DISCERNERE

Uno sguardo profetico sugli eventi

TORNIAMO A CANTARE LA NUOVA ANNUNCIAZIONE. DAVIDE RONDONI

L a si sentì cantare per aria. E la si sentirà di nuovo oggi, domenica. È da circa 1.500 an­ni che si canta. È la voce del Regina Coeli, che in tanti canteranno con il Papa. Perché il Pa­pa, a dispetto di quel che tanti dicono e qual­cuno pensa davvero, non è solo. E non c’è mo­do migliore del canto insieme per far sentire la compagnia a un uomo. Ma in un certo sen­so, è proprio una strana canzone. Una strana preghiera. Se uno la legge bene. La compose, si dice, Gregorio Magno. Lui diceva che la a­vessero composta gli angeli. L’aveva sentita una mattina di Pasqua. Le prime tre righe, e lui, il padre del canto liturgico, aggiunse solo la quarta. Una canzone in cui si dice a Maria di 'laetare', di rallegrarsi. Perché suo Figlio, co­me aveva detto, è risorto. È la canzone che an­che Dante fa risuonare nel XXIV canto del Pa­radiso, cantata da beati che sono come 'fan­tolini', bimbi piccolissimi, appena staccati dal seno della madre. Alla Regina del cielo si rivolgeranno dunque oggi, domenica, i cat­tolici d’Italia, con tutta la coscienza della gra­vità del momento in cui qualcosa di 'terrifi­cante' come ha detto Benedetto XVI ha at­taccato la Chiesa da dentro, ma anche con la fiammata d’amore lieto e in pace che Dante vede in quei piccolini appena nutriti dal latte materno.
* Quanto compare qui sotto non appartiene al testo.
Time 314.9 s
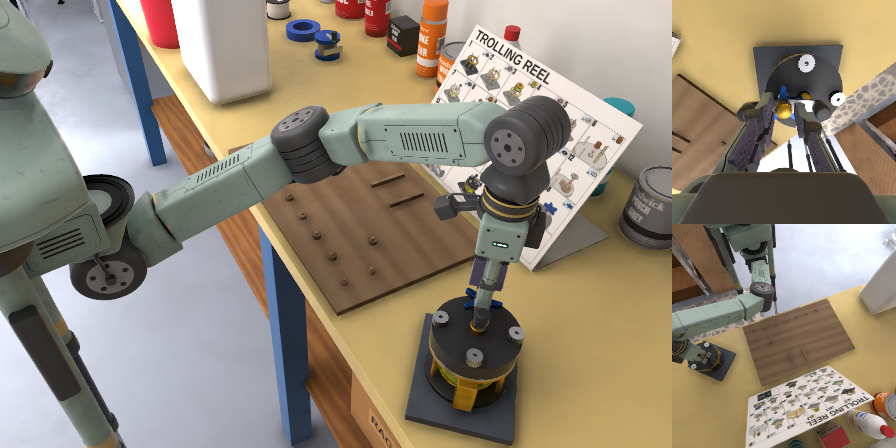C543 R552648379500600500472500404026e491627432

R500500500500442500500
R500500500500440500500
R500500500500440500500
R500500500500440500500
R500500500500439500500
È un canto di gioia. Una 'nuova annuncia­zione' l’aveva definita lo stesso Benedetto. Gli uomini annunceranno alla Regina che deve stare allegra. Come per uno strano rovescia­mento di ruoli, se così si può dire. Di solito è la Madre che consola. Da 1.500 anni circa la Chiesa canta questa preghiera, dolcissima e struggente. Come un annuncio che gli uomi­ni fanno a Maria. Come se lei,
Mater doloro­sa

come molti oggi sono nel dolore, avesse bi­sogno di quell’annuncio. Unico annuncio che fa davvero
laetare il cuore umano, pur se tra­versato da sette e settemila spade.

Si riferiva al
Regina Coeli anche l’ultima me­ditazione di Giovanni Paolo II. Fu letta il gior­no dopo la sua morte, era il 3 aprile, una do­menica. Prima di concludere quella riflessio­ne che lui non lesse mai con le parole della canzone, Giovanni Paolo II ricordava: «quan­to bisogno ha il mondo di comprendere e di accogliere la Divina Misericordia». È come se la canzone che si canterà oggi riportasse un po’ nel vento anche queste sue parole non pronunciate qui in terra. Da Papa a Papa, co­me da amico ad amico. Perché gli uomini ri­petono quell’annuncio alla Madonna? Non è strano che ci rivolgiamo in questo modo a Lei, la madre di Cristo? Come se potessimo noi, per una volta, consolare Lei, dirle 'ralle­grati', sii lieta. Strana, meravigliosa canzone. Non sono cer­to un teologo, e molte cose mi sfuggono, ma c’è una misteriosa forza poetica in quelle pa­role. È come se dovessimo dire a Lei, e ripete­re così a noi stessi perché Lei è una di noi, che il corpo che era nascosto nel suo ventre pri­ma della nascita, e poi nascosto nella terra o­ra sì, è risorto ed è visibile tra noi. Come se dovessimo dire a Lei, che lo ha sentito cre­scere nel segreto delle proprie viscere – tre­mando e soffrendo come ogni madre – e poi lo ha visto calare nel segreto delle tenebre mortali - piangendo e volendo morire come ogni madre che vede così il figlio: 'Guarda Ma­ria, è qui, è vivo. Puoi di nuovo guardare Tuo figlio. Come noi lo intravvediamo nel segno velato e commovente della Sindone e poi ora lo vediamo, nel segno vivo e vociante del Suo popolo'. Come se noi dovessimo e potessi­mo dirLe, mentre ci si stringe intorno al Papa: sii lieta con noi, Regina bellissima, perché ve­di, è vivo. E la morte non ha avuto dominio su di Lui.

Lo cantiamo da 1500 anni, lo canteremo do­mani. Lo si canterà per sempre.